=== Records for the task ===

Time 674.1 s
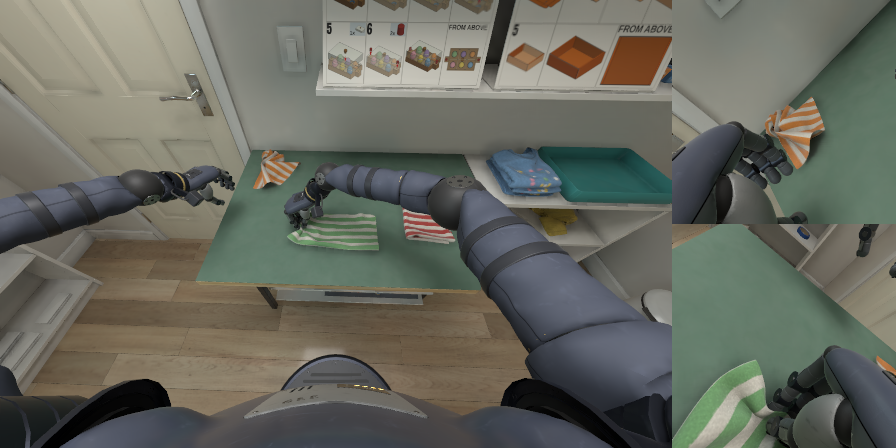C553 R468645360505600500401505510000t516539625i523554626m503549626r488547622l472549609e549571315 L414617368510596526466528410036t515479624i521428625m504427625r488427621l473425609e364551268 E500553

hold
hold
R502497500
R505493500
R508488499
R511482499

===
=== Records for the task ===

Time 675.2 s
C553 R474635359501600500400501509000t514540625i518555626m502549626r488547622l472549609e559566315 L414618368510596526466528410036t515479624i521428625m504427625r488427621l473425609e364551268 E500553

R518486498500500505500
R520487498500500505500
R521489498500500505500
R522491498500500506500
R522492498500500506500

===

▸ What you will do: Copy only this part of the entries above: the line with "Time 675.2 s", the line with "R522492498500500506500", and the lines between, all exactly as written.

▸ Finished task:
Time 675.2 s
C553 R474635359501600500400501509000t514540625i518555626m502549626r488547622l472549609e559566315 L414618368510596526466528410036t515479624i521428625m504427625r488427621l473425609e364551268 E500553

R518486498500500505500
R520487498500500505500
R521489498500500505500
R522491498500500506500
R522492498500500506500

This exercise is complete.